Fachartikel zum Thema Gebärmutterhalskrebs = Zervixkarzinom

Kurz und bündig

Der Gebärmutterhalskrebs ist eine bösartige Erkrankung, von der in Europa jährlich ca. 34 000 Frauen betroffen sind, ca. 15 000 Frauen sterben daran. Es ist dank besserer und früherer Diagnosestellung nicht mehr so häufig wie früher Krebstodesursache bei Frauen im jüngeren Alter. Die Vorstufen (Präkanzerosen) entstehen meist zwischen 35 und 40 Jahren, die Krebserkrankung zwischen 40 und 50 Jahren.

Ursache

Hervorgerufen wird der Krebs durch das Papillomavirus, wobei vor allem die Typen HPV 16 und HPV 18 eine Rolle spielen. Sie werden mit dem Geschlechtsverkehr übertragen. Meistens heilt die Infektion aus. Sie kann jedoch auch fortbestehen und mit der Zeit in die Vorstufe des Gebärmutterhalskrebses übergehen, der dann zur Krebserkrankung führt. Bei etwa 1 % der infizierten Frauen entsteht eine Krebserkrankung. Ca. 70 % der geschlechtsreifen Frauen weisen eine Infektion auf. Ohne vorherige Infektion tritt praktisch kein Gebärmutterhalskrebs auf. Früher Geschlechtsverkehr und Prostitution fördern die Entstehung.

Beschwerden

Die häufigsten Beschwerden sind blutig – bräunlicher Ausfluss, Zwischenblutungen, Blutungen vor und nach der Menstruation oder Blutungen nach der Menopause. Auch neu aufgetretene unüblich starke, lange, häufige oder unregelmäßige Blutungen müssen ernst genommen werden. Schmerzen treten erst in fortgeschrittenen Stadien auf. Andere Beschwerden können bei Einwachsen des Krebses in andere Organe oder Strukturen auftreten, stellen also ebenfalls keine Frühzeichen dar, die als Warnung ernst genommen werden müssen.

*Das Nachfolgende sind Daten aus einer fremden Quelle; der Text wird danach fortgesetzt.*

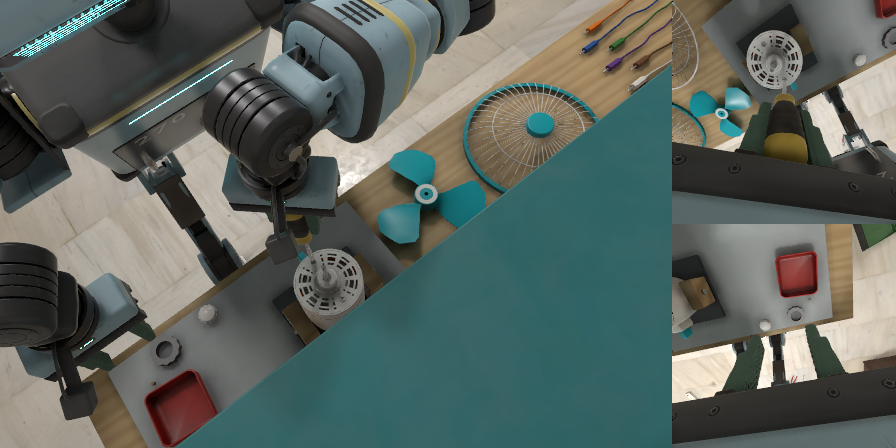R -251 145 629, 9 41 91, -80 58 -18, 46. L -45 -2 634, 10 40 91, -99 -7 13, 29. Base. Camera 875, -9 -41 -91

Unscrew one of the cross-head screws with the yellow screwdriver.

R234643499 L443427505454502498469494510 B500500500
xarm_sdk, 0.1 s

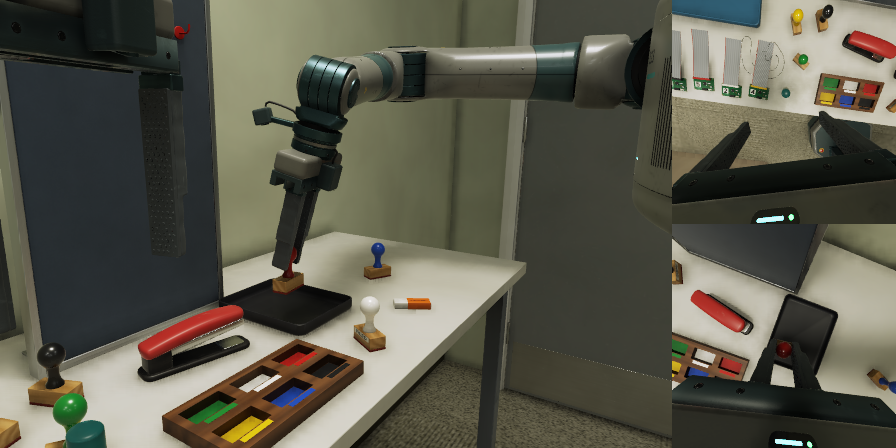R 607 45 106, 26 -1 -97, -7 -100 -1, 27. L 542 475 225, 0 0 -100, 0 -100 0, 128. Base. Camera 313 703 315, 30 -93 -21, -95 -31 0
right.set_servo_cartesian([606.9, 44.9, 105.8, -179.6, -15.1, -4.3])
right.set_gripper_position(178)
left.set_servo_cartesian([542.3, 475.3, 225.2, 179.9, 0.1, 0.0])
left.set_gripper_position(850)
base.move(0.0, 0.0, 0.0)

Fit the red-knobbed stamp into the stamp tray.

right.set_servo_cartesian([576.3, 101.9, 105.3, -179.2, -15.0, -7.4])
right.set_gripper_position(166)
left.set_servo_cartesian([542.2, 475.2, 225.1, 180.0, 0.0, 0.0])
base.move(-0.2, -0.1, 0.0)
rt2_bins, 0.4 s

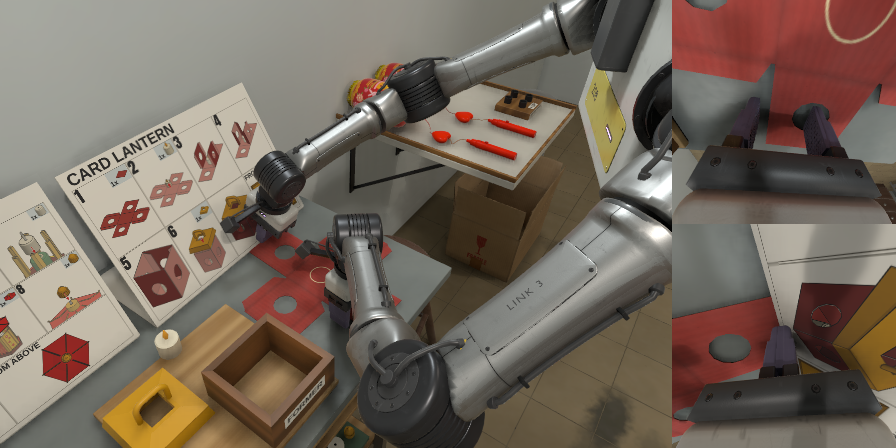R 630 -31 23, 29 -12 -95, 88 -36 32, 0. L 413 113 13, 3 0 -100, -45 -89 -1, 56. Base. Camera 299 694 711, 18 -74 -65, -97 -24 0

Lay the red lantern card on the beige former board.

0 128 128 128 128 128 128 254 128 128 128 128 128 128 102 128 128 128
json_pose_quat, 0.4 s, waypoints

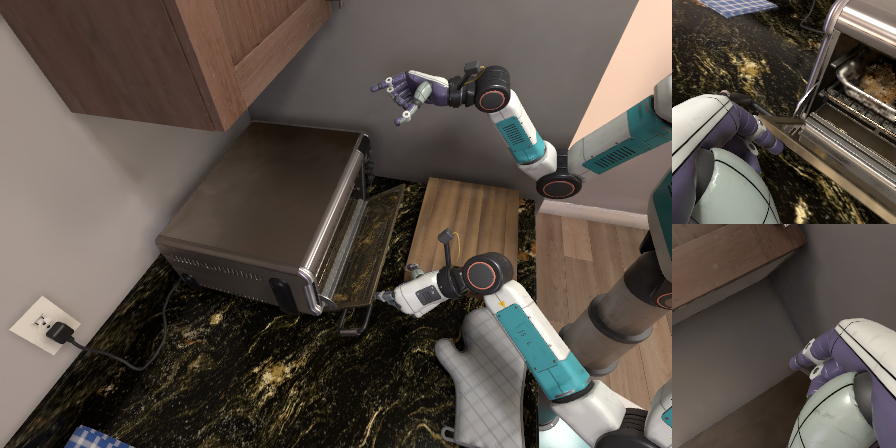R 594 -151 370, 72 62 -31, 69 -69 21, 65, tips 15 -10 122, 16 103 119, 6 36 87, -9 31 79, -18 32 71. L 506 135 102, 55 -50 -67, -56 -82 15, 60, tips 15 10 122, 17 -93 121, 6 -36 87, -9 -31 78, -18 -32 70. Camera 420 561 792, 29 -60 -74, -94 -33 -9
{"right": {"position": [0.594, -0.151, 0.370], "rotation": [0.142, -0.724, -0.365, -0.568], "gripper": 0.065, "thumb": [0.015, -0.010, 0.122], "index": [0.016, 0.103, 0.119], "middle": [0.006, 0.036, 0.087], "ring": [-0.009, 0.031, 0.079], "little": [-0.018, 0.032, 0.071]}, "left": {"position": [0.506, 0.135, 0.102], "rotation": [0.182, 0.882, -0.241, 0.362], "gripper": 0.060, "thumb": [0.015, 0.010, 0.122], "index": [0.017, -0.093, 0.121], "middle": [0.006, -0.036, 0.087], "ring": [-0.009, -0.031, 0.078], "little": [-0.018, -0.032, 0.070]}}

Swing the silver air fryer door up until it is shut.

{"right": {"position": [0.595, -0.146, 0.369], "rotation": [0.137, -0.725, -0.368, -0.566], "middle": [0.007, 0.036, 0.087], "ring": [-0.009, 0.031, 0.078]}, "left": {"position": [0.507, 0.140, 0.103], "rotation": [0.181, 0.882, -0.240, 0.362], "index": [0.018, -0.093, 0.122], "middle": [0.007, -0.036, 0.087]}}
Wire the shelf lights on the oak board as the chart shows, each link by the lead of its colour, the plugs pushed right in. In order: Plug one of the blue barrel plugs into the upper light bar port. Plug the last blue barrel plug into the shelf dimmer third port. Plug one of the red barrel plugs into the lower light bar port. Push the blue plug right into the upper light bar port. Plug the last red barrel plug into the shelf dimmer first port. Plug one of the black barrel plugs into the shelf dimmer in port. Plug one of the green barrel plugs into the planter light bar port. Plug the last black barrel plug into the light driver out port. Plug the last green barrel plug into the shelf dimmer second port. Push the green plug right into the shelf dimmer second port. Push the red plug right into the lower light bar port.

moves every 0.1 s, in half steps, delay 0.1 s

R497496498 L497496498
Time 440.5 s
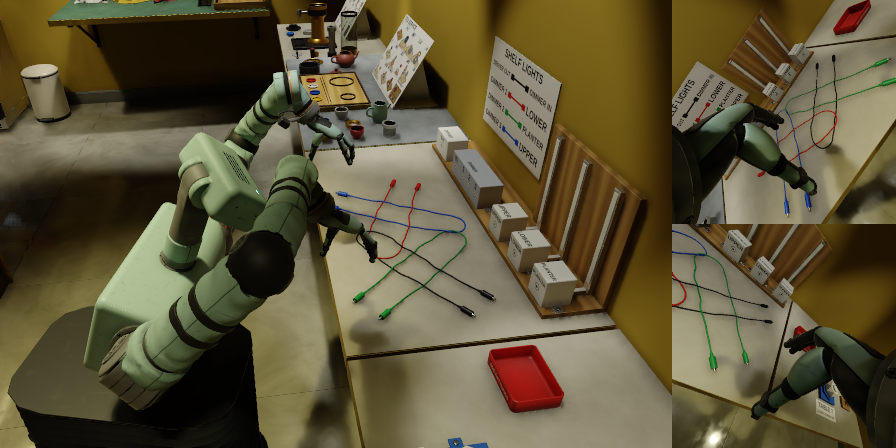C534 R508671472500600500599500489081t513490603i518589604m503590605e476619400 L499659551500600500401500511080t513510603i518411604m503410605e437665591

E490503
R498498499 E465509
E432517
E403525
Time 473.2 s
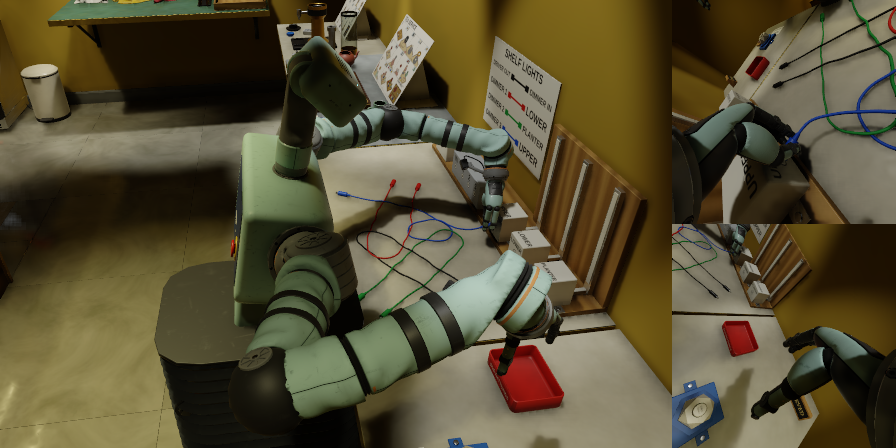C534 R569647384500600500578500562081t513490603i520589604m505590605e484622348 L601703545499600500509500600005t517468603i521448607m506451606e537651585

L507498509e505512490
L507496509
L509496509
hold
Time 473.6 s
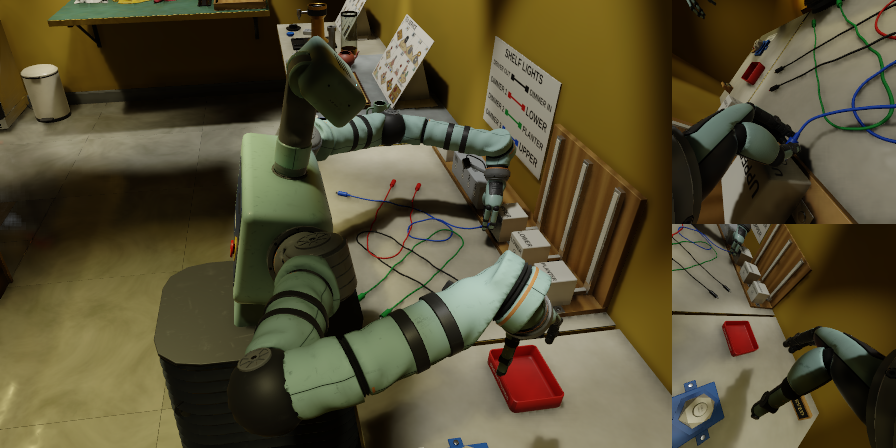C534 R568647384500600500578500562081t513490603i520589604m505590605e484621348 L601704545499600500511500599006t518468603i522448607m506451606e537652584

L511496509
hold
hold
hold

Feststellen der Erkrankung

Der Tastbefund kann bereits Hinweise ergeben. Der Abstrich (Papanicolaou) vom Gebärmutterhals, den der Frauenarzt durchführt, ist die wichtigste Untersuchung zur Feststellung einer Zellentartung. Normalerweise trägt der Muttermund (Portio) ein Plattenepithel. Verändert sich dieses (Zellen ändern ihre Gestalt und vermehren sich übermäßig), spricht man von Präkanzerose. Erst wenn die Zellen das Bindegewebe durchbrechen, liegt eine Krebserkrankung vor. Im Stadium der Präkanzerose (Carzinoma in situ) kann noch eine vollständige Heilung erfolgen. Im Frühstadium ist die Entartung nur unter dem Mikroskop zu erkennen. Mit der Kolposkopie (Betrachtung mit einem Instrument, das ca. 10 – 40 fach vergrößert) kann der Frauenarzt eventuell Veränderungen erkennen. Selbst bei unauffälligen Abstrichen und Blutungsanomalien muss bei Frauen über 40 Jahre eine Ausschabung (Abrasio) durchgeführt werden, um sicher zu gehen. Dabei wird die Gebärmutterschleimhaut ausgekratzt und auf bösartige Zellen untersucht. Sind die Abstriche verdächtig (Papanicolaou IV – V), ist zumindest eine Präkanzerose anzunehmen. Bei unklaren Abstrichen (Papanicolaou III), muss der Arzt entscheiden, ob er diese wiederholt oder ob gleich eine Ausschabung durchgeführt wird oder ob eine Gewebeprobe (Konisation = Entnahme eines spitzwinkligen Kegels aus dem Gebärmutterhals zur Untersuchung) entnommen wird. Eine Entnahme von Probematerial(Biopsie) kann zur Beurteilung notwendig werden. Auch eine Untersuchung auf Papillomviren ist von Bedeutung. Bei Nachweis bösartiger Zellen sind eine Ganzkörperuntersuchung mit Blutentnahme (Bestimmung des Tumormarkers SCC = squamös cell carzinoma Antigen) , Röntgen der Lunge, eventuell Untersuchung der Blase und des Darms als benachbarte Organe, eventuell Nierenuntersuchung durch Röntgen, Ultraschalluntersuchung der Bauchorgane, eventuell Ausspiegelung der Gebärmutter (Hysteroskopie) notwendig. Liegt bereits ein Gebärmutterhalskrebs vor, kann durch Nachweis der Nucleinsäuren des Papillomvirus eine eventuelle Mikrometastasierung nachgewiesen werden. Ob die Untersuchung des Sentinel Lymphknotens einen Vorteil bringt, ist noch nicht entschieden.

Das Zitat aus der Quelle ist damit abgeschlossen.